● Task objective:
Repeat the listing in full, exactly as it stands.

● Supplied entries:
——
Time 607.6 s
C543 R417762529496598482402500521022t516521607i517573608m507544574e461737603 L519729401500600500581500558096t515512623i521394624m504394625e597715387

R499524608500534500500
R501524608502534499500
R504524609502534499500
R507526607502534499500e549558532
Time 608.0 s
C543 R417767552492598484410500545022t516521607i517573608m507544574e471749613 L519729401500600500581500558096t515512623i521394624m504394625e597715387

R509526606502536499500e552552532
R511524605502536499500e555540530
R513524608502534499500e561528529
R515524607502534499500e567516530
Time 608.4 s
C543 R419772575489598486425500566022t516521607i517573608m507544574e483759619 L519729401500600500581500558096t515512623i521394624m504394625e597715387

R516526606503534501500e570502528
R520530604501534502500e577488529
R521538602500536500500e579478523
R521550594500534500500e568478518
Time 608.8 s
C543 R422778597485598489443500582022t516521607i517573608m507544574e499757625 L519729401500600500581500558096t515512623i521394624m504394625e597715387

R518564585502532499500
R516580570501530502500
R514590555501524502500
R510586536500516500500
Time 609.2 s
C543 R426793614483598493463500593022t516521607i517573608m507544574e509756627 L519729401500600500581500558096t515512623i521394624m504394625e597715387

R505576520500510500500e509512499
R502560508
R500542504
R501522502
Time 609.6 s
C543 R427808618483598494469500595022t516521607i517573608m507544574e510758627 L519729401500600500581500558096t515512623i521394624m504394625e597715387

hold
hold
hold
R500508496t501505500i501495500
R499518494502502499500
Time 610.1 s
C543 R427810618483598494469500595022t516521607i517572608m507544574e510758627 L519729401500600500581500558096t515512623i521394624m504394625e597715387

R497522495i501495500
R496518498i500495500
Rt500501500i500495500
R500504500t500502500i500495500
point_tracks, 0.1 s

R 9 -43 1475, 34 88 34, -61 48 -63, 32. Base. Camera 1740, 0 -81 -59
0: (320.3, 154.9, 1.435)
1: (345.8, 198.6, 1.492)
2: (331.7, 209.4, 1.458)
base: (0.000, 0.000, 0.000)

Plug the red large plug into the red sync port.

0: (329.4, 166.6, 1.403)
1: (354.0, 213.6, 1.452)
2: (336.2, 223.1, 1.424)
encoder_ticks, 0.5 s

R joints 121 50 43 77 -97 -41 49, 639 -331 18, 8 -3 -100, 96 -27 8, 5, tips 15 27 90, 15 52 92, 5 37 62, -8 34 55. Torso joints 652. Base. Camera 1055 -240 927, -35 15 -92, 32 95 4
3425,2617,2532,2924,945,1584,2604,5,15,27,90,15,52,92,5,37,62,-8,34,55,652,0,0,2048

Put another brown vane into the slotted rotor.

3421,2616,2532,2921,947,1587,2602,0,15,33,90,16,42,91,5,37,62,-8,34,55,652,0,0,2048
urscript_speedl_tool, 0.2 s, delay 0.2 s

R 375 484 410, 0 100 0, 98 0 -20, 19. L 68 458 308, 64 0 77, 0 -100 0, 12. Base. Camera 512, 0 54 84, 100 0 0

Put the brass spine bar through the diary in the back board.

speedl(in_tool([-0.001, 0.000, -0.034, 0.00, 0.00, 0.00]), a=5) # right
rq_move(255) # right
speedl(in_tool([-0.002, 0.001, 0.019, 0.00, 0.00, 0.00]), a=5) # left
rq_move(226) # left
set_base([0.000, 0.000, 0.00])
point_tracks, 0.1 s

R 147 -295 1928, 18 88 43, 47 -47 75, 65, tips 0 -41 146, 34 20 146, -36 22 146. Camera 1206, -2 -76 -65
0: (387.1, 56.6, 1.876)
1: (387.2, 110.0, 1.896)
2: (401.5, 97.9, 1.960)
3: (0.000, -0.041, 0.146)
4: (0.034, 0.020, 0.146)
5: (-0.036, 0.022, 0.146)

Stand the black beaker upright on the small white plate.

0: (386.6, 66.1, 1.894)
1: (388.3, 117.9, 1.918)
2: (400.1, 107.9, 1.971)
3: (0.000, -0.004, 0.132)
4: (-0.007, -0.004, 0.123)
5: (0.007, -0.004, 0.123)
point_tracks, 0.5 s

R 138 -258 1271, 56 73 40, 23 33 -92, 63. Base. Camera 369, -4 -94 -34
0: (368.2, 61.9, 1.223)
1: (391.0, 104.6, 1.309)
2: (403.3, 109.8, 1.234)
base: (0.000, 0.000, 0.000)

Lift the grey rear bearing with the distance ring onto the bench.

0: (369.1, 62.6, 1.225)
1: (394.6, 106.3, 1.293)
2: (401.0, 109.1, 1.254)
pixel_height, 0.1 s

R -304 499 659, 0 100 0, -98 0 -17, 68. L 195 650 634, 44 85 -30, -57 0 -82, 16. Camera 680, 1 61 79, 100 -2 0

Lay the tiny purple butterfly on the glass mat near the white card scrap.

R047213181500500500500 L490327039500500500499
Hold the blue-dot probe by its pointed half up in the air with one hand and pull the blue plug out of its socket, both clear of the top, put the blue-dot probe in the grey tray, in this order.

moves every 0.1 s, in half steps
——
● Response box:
Time 607.6 s
C543 R417762529496598482402500521022t516521607i517573608m507544574e461737603 L519729401500600500581500558096t515512623i521394624m504394625e597715387

R499524608500534500500
R501524608502534499500
R504524609502534499500
R507526607502534499500e549558532
Time 608.0 s
C543 R417767552492598484410500545022t516521607i517573608m507544574e471749613 L519729401500600500581500558096t515512623i521394624m504394625e597715387

R509526606502536499500e552552532
R511524605502536499500e555540530
R513524608502534499500e561528529
R515524607502534499500e567516530
Time 608.4 s
C543 R419772575489598486425500566022t516521607i517573608m507544574e483759619 L519729401500600500581500558096t515512623i521394624m504394625e597715387

R516526606503534501500e570502528
R520530604501534502500e577488529
R521538602500536500500e579478523
R521550594500534500500e568478518
Time 608.8 s
C543 R422778597485598489443500582022t516521607i517573608m507544574e499757625 L519729401500600500581500558096t515512623i521394624m504394625e597715387

R518564585502532499500
R516580570501530502500
R514590555501524502500
R510586536500516500500
Time 609.2 s
C543 R426793614483598493463500593022t516521607i517573608m507544574e509756627 L519729401500600500581500558096t515512623i521394624m504394625e597715387

R505576520500510500500e509512499
R502560508
R500542504
R501522502
Time 609.6 s
C543 R427808618483598494469500595022t516521607i517573608m507544574e510758627 L519729401500600500581500558096t515512623i521394624m504394625e597715387

hold
hold
hold
R500508496t501505500i501495500
R499518494502502499500
Time 610.1 s
C543 R427810618483598494469500595022t516521607i517572608m507544574e510758627 L519729401500600500581500558096t515512623i521394624m504394625e597715387

R497522495i501495500
R496518498i500495500
Rt500501500i500495500
R500504500t500502500i500495500
point_tracks, 0.1 s

R 9 -43 1475, 34 88 34, -61 48 -63, 32. Base. Camera 1740, 0 -81 -59
0: (320.3, 154.9, 1.435)
1: (345.8, 198.6, 1.492)
2: (331.7, 209.4, 1.458)
base: (0.000, 0.000, 0.000)

Plug the red large plug into the red sync port.

0: (329.4, 166.6, 1.403)
1: (354.0, 213.6, 1.452)
2: (336.2, 223.1, 1.424)
encoder_ticks, 0.5 s

R joints 121 50 43 77 -97 -41 49, 639 -331 18, 8 -3 -100, 96 -27 8, 5, tips 15 27 90, 15 52 92, 5 37 62, -8 34 55. Torso joints 652. Base. Camera 1055 -240 927, -35 15 -92, 32 95 4
3425,2617,2532,2924,945,1584,2604,5,15,27,90,15,52,92,5,37,62,-8,34,55,652,0,0,2048

Put another brown vane into the slotted rotor.

3421,2616,2532,2921,947,1587,2602,0,15,33,90,16,42,91,5,37,62,-8,34,55,652,0,0,2048
urscript_speedl_tool, 0.2 s, delay 0.2 s

R 375 484 410, 0 100 0, 98 0 -20, 19. L 68 458 308, 64 0 77, 0 -100 0, 12. Base. Camera 512, 0 54 84, 100 0 0

Put the brass spine bar through the diary in the back board.

speedl(in_tool([-0.001, 0.000, -0.034, 0.00, 0.00, 0.00]), a=5) # right
rq_move(255) # right
speedl(in_tool([-0.002, 0.001, 0.019, 0.00, 0.00, 0.00]), a=5) # left
rq_move(226) # left
set_base([0.000, 0.000, 0.00])
point_tracks, 0.1 s

R 147 -295 1928, 18 88 43, 47 -47 75, 65, tips 0 -41 146, 34 20 146, -36 22 146. Camera 1206, -2 -76 -65
0: (387.1, 56.6, 1.876)
1: (387.2, 110.0, 1.896)
2: (401.5, 97.9, 1.960)
3: (0.000, -0.041, 0.146)
4: (0.034, 0.020, 0.146)
5: (-0.036, 0.022, 0.146)

Stand the black beaker upright on the small white plate.

0: (386.6, 66.1, 1.894)
1: (388.3, 117.9, 1.918)
2: (400.1, 107.9, 1.971)
3: (0.000, -0.004, 0.132)
4: (-0.007, -0.004, 0.123)
5: (0.007, -0.004, 0.123)
point_tracks, 0.5 s

R 138 -258 1271, 56 73 40, 23 33 -92, 63. Base. Camera 369, -4 -94 -34
0: (368.2, 61.9, 1.223)
1: (391.0, 104.6, 1.309)
2: (403.3, 109.8, 1.234)
base: (0.000, 0.000, 0.000)

Lift the grey rear bearing with the distance ring onto the bench.

0: (369.1, 62.6, 1.225)
1: (394.6, 106.3, 1.293)
2: (401.0, 109.1, 1.254)
pixel_height, 0.1 s

R -304 499 659, 0 100 0, -98 0 -17, 68. L 195 650 634, 44 85 -30, -57 0 -82, 16. Camera 680, 1 61 79, 100 -2 0

Lay the tiny purple butterfly on the glass mat near the white card scrap.

R047213181500500500500 L490327039500500500499
Hold the blue-dot probe by its pointed half up in the air with one hand and pull the blue plug out of its socket, both clear of the top, put the blue-dot probe in the grey tray, in this order.

moves every 0.1 s, in half steps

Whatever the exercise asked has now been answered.